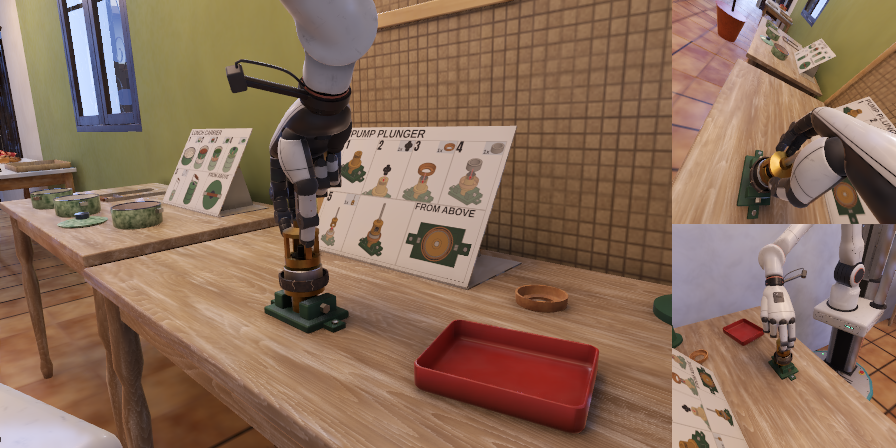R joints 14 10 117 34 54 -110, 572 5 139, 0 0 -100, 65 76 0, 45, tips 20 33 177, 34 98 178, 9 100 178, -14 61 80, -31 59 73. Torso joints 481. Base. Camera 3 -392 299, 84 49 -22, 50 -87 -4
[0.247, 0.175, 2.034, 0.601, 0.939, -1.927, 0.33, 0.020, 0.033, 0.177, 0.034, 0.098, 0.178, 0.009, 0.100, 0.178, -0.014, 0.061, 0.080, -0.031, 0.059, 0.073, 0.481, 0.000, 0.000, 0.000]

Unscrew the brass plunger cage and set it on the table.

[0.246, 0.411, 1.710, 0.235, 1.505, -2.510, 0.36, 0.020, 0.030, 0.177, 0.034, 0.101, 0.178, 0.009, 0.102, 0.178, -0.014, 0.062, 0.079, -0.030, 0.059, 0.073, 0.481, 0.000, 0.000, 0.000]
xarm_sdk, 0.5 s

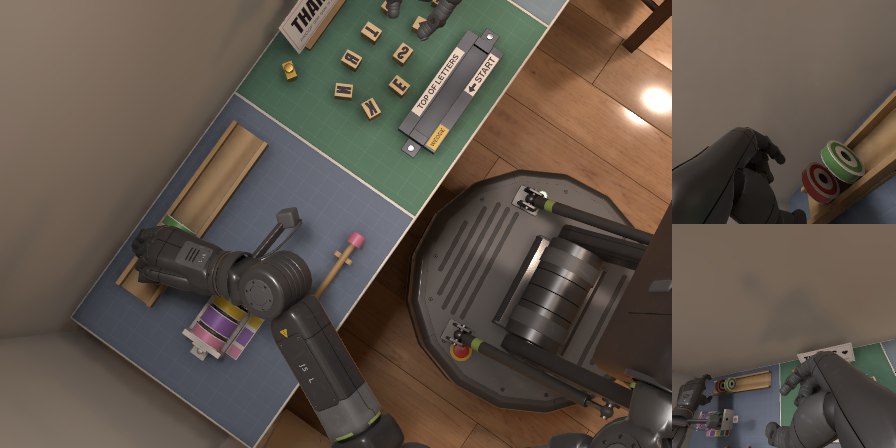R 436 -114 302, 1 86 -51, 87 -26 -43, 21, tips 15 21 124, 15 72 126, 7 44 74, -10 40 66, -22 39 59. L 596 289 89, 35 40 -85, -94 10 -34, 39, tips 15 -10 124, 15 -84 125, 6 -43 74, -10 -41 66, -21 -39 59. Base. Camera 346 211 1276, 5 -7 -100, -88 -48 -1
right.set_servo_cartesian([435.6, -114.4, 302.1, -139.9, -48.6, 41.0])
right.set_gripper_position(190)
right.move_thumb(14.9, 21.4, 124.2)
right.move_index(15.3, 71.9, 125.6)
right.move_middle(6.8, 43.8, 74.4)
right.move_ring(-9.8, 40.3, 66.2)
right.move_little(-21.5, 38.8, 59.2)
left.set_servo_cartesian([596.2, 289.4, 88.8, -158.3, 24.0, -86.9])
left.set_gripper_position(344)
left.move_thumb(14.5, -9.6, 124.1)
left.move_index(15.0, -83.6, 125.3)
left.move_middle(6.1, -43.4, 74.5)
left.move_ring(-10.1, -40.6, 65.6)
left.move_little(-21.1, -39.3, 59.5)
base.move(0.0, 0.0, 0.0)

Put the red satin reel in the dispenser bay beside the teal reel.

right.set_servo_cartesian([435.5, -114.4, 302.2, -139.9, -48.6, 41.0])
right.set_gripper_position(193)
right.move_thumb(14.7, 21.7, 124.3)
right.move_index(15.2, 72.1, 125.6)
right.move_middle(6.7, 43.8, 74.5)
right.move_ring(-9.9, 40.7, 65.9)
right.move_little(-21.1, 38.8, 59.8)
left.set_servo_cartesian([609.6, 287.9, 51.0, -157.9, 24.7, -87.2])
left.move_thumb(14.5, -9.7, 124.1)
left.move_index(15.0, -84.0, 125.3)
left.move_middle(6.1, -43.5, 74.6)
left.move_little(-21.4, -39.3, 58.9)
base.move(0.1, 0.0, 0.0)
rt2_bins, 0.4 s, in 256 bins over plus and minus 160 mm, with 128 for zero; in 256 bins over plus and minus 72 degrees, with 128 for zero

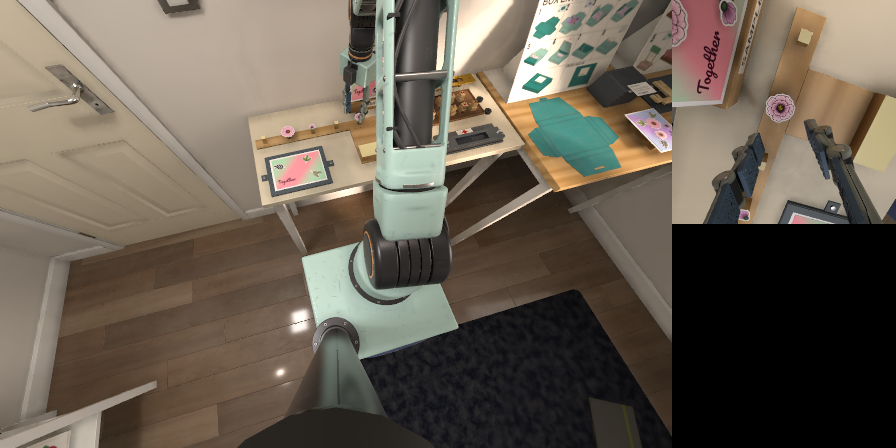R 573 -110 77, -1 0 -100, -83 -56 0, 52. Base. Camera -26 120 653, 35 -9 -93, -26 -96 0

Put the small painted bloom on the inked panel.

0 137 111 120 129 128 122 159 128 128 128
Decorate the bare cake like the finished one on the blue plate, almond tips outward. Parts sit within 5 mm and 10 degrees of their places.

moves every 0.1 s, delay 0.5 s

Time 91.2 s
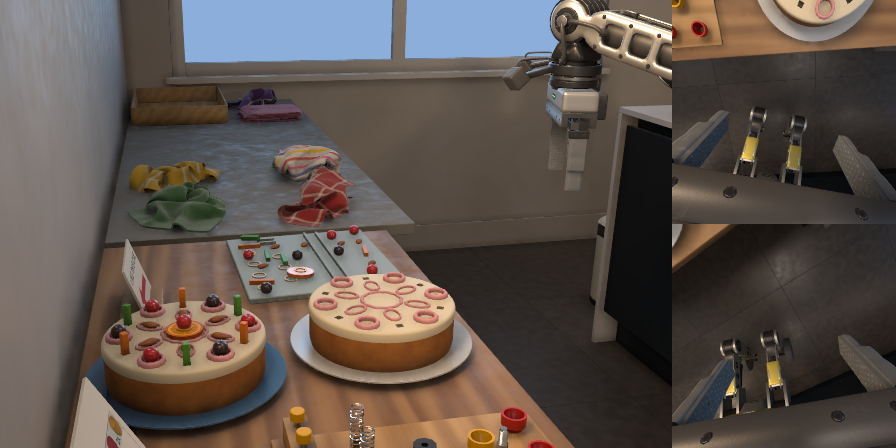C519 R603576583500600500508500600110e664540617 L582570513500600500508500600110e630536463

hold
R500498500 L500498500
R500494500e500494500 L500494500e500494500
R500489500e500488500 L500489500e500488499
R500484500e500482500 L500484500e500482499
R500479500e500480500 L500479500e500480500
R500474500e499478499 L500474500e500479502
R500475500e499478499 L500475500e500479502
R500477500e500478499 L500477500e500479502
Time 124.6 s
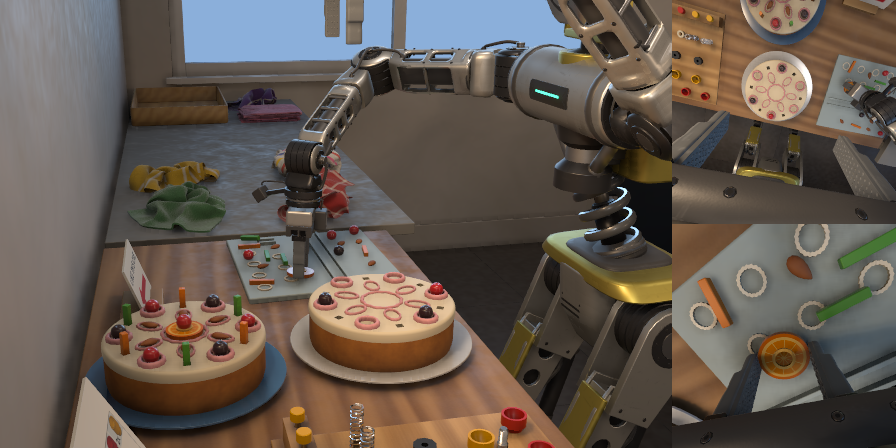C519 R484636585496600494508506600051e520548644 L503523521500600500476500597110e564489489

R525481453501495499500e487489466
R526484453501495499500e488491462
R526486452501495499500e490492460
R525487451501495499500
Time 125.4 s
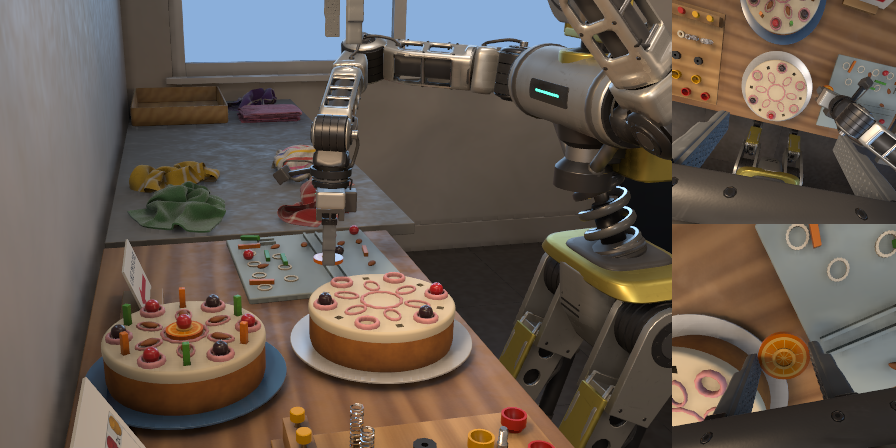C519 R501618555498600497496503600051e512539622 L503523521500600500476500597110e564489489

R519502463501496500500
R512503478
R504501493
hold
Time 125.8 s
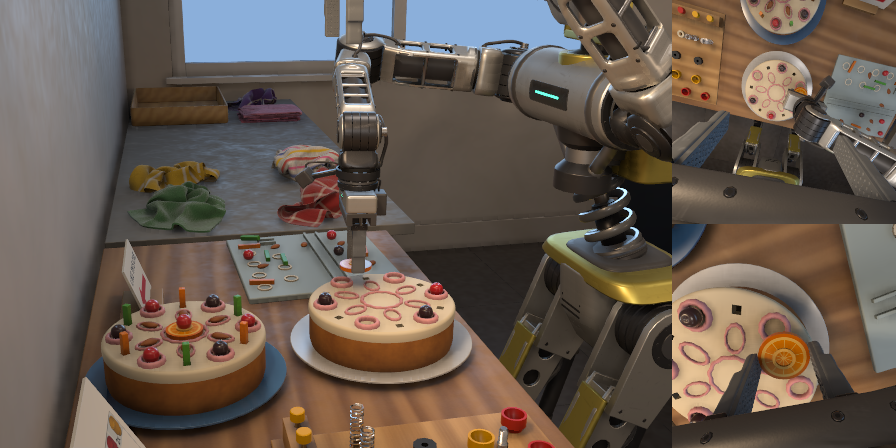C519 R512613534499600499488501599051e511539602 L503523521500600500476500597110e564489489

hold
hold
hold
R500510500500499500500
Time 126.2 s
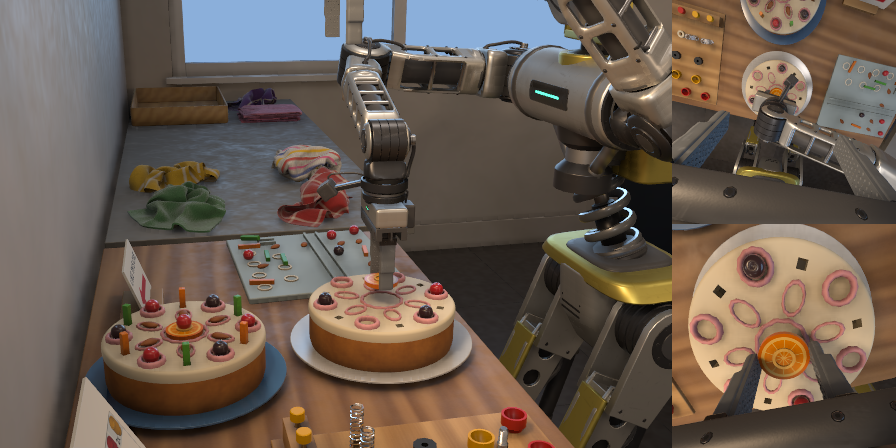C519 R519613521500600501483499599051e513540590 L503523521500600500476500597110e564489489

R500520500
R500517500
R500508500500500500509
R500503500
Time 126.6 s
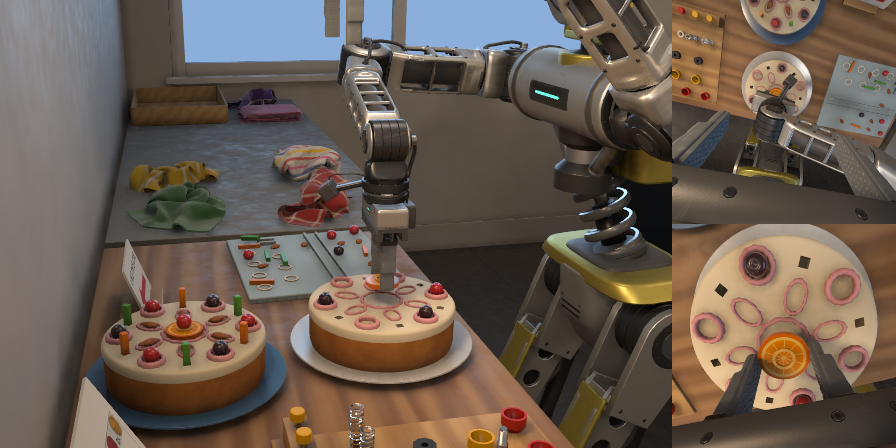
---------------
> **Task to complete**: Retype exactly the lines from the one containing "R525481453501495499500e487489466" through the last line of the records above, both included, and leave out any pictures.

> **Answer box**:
R525481453501495499500e487489466
R526484453501495499500e488491462
R526486452501495499500e490492460
R525487451501495499500
Time 125.4 s
C519 R501618555498600497496503600051e512539622 L503523521500600500476500597110e564489489

R519502463501496500500
R512503478
R504501493
hold
Time 125.8 s
C519 R512613534499600499488501599051e511539602 L503523521500600500476500597110e564489489

hold
hold
hold
R500510500500499500500
Time 126.2 s
C519 R519613521500600501483499599051e513540590 L503523521500600500476500597110e564489489

R500520500
R500517500
R500508500500500500509
R500503500
Time 126.6 s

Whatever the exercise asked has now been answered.